Lindsey Graham Says Republicans Will Try to "Repeal and Replace" Obamacare—Again

Republican Senator Lindsey Graham outlined Republican priorities in 2020 if they win back the House this week. High up on that list? Another attempt to "repeal and replace" the Affordable Care Act.

"This is what 2020 is about. If we can get the House back and keep our majority in the Senate, and President Trump wins re-election, I can promise you not only are we going to repeal Obamacare, we're going to do it in a smart way where South Carolina will be the biggest winner," Graham told conservative radio host Joey Hudson on Monday. "We've got to remind people that we're not for Obamacare."

"If we could get the money back to the states, Democratic policies would be tested against our policies," Graham said. "This scares the hell out of the Democrats. This is what 2020 is about."

Graham has his own version of a repeal and replace bill that would end subsidies that help people buy insurance and also end optional state Medicaid expansion programs. But Graham's bill was not voted on in the Senate in 2017 because it didn't have the support it would need to pass, despite the chamber being controlled by Republicans.

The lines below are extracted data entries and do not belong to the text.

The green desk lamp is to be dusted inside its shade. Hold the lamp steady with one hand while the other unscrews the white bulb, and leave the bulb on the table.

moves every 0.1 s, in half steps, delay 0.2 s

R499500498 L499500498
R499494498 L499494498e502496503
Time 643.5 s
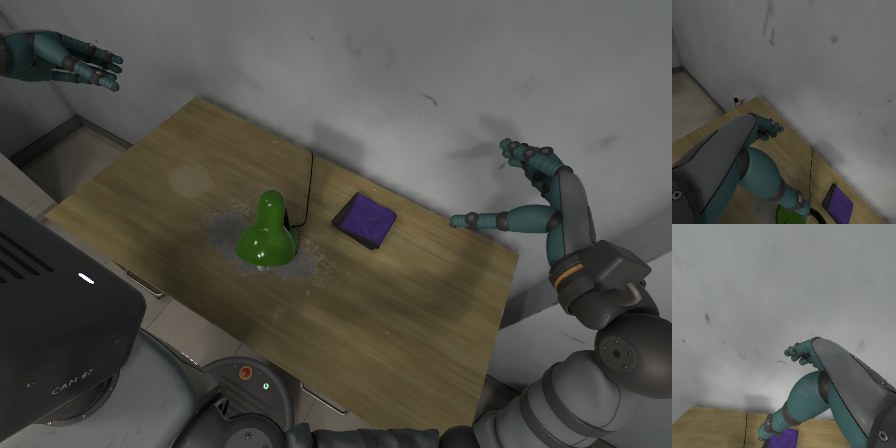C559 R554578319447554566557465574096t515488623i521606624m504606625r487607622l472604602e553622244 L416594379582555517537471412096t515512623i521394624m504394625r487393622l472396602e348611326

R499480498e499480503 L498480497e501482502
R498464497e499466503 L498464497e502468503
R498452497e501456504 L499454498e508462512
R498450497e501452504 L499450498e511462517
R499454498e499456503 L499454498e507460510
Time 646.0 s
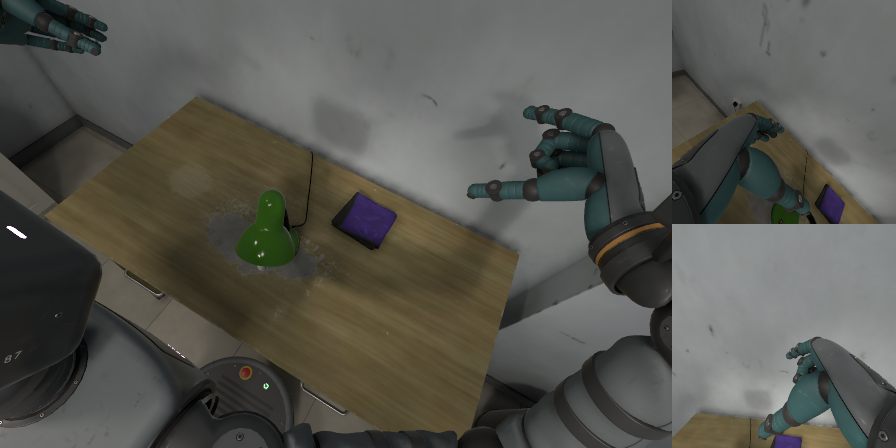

The comments come as a crowded 2020 Democratic presidential field debates the merits of continuing to expand Obamacare or establish a system of Medicare for All. There is some confusion, however about what Democratic candidates do support. A Monmouth University poll released Thursday found that a quarter of Iowan voters say they have no idea who comes close to matching their ideas on healthcare.

Senators Bernie Sanders and Elizabeth Warren support Medicare for All and former Vice President Joe Biden supports expanding Obamacare. The rest of the candidates mainly fall somewhere in-between.

Lindsey Graham
Senator Lindsey Graham, R-SC, announces legislation to repeal and replace Obamacare through block grants. JIM WATSON/AFP/Getty

"The Trump-Republican agenda: Keep trying to throw millions of people off of their health insurance," Vermont Senator and presidential candidate Bernie Sanders tweeted in response to Graham. "Our agenda: Guarantee health care to all and save the average family thousands of dollars a year."

A recent poll by the Kaiser Family Foundation found that nearly 90 percent of voters think it's very important for 2020 candidates to discuss health care, and nearly half are happy with the Obamacare status quo.

Republicans made a failed attempt to repeal Obamacare early in President Donald Trump's presidency when they controlled both the House and the Senate. Following the attempt, Republicans lost control of the House majority to Democrats after the 2018 midterm elections. Some Republicans, like Senate Majority Leader Mitch McConnell have since attempted to stay away from the overarching issue of healthcare policy.

When asked about healthcare in March, McConnell put the onus on the president and said, "I am focusing on stopping the 'Democrats' Medicare for none' scheme."